The Center for the Advancement of the Steady State Economy has a different take on the push for ‘economic growth’.
Myths are interesting stories, and sometimes they even have a basis in fact. But when it comes to the economy, we can’t afford to make decisions based on ‘truthiness’ and unexplored assumptions. Myths often contribute heavily to our perceptions of how the world works, so it’s necessary to debunk the myths swirling around economic growth and the steady-state economy.
Myth: Economic growth is always desirable.
Reality: To determine whether economic growth is desirable requires us to examine its value objectively, without blindly assuming that all growth is worth pursuing. Growth comes with both benefits and costs. The goal is to grow the economy when the benefits are higher than the costs, and to have the wisdom to stop growing when the costs catch up. The economic laws of diminishing marginal utility and increasing marginal costs tell us that, over time, costs do catch up with benefits.
Myth: A steady-state economy is the same thing as a depression or recession (the result of a failed growth economy).
Reality: A steady-state economy is not a failed growth economy. An aeroplane is designed for forward motion. If it tries to hover, it crashes. It is not fruitful to conceive of a helicopter as an airplane that fails to move forward. It is a different thing designed to hover. Likewise a steady-state economy is not designed to grow. Stability in a steady-state economy is a healthy condition, a condition that allows people to meet their needs without undermining the life-support systems of the planet.

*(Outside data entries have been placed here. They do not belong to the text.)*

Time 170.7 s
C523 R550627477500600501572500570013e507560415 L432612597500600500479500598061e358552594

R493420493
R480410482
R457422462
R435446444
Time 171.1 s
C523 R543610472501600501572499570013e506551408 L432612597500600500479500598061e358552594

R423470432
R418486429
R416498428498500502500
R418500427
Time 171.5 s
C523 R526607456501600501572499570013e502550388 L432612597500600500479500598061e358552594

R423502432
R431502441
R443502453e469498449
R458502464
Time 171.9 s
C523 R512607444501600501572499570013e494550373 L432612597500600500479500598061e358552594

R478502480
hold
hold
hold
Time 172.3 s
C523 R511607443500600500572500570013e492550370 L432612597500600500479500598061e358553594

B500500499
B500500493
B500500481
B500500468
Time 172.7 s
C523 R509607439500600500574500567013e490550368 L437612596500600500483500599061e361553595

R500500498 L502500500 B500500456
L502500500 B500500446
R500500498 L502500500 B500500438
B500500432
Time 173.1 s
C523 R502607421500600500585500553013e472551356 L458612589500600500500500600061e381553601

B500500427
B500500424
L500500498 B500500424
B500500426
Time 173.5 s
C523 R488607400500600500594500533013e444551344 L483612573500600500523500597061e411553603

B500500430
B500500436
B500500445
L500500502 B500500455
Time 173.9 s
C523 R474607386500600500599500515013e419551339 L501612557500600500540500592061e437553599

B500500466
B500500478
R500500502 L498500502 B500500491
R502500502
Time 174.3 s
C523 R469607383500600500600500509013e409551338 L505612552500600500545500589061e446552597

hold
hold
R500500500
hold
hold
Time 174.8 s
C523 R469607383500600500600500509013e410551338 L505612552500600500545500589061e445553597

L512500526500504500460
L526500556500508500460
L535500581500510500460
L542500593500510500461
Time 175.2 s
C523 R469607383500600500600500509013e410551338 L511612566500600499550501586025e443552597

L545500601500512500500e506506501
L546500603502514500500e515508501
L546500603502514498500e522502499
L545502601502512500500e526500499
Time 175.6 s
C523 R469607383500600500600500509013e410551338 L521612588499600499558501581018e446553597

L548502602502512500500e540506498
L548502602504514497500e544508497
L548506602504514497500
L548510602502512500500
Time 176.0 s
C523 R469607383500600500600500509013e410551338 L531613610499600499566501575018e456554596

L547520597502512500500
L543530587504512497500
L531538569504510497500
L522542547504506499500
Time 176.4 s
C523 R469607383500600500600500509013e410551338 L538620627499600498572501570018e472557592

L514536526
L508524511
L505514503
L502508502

Myth: Technology and progress will grind to a halt in a steady-state economy.
Reality: A strong incentive for technological progress exists in a steady-state economy because of the drive for better goods and services. With stabilised material and energy inputs (as would occur in a steady-state economy), technological progress becomes the main source of higher-quality outputs.
Myth: Failure to grow causes economic turmoil and unemployment.
Reality: This myth is true for an economy structured for growth. When consumption slows in a growth economy, recession ensues. But a steady-state economy is precisely and intentionally structured for stability. It’s the stability that provides a good life for citizens and eliminates turbulent boom and bust cycles.
Myth: A steady-state economy means government by a harsh communist regime.
Reality: A steady-state economy can exist in a constitutional democracy with a commonsense mixture of markets and market regulations. Market structures are employed to allocate resources efficiently, but some vital decisions (eg how big to grow) are kept outside the market. A steady-state economy features a mix of private and public ownership of economic resources.
Myth: A steady-state economy means widespread poverty.
Reality: Economic growth has not eradicated poverty. The condition of having a stable and sustainable population in a steady-state economy allows more resources per person. The design of institutions to ensure fair distribution of wealth also provides an income/wealth floor below which no-one can fall.
Myth: A steady-state economy means fewer choices and less freedom.
Reality: In a steady-state economy, citizens exercise as much freedom as possible without impinging on the freedom of others. Stable numbers of people consuming sustainable levels of resources means that each person has more freedom to pursue desired activities. Economic institutions are designed to respect ecological limits, but personal choice is maximised within that institutional framework.
Myth: We can grow the economy continuously because we can decouple growth from resource use and waste production.
Reality: We can achieve relative decoupling by reducing the ecological intensity per unit of economic output. But to have a sustainable economy, we would need to achieve absolute decoupling, a situation in which resource impacts decline overall. Even if we make great gains in relative decoupling, which we have over the last several decades, these gains can be entirely swamped by economic growth. For example, carbon dioxide emissions per unit of economic output have decreased. But growth in economic output has led to higher absolute emissions of carbon dioxide, despite increasing efficiency.
Myth: Technological progress will allow unlimited economic growth.
Reality: The laws of thermodynamics rule the economic production process, and they tell us that, regardless of technology, all production requires high-quality inputs and generates lower-quality outputs. Thermodynamic laws also tell us that we cannot achieve 100 per cent efficiency. When the limits to efficiency have been reached, the only remaining way to grow the economy is by using more natural capital (including energy), which is limited in quantity. The application (or misapplication) of technology also plays a role – if technology isn’t aimed specifically at reducing the overall use of materials and energy, it won’t make any headway on that front.
The evidence is all around us – the global human economy has grown too large. Continued economic growth (especially in high-consuming nations) is at best irresponsible, and at worst risks ecological collapse and resource deprivation for future generations. The logical way forward for nations of the world is to take a different path to achieve sustainable, healthy, and equitable lifestyles for citizens. The alternative to continued economic growth is a non-growing or steady-state economy. Modern societies have not undertaken efforts to establish steady-state economies – the goal has consistently been growth, especially since the dawn of the industrial revolution.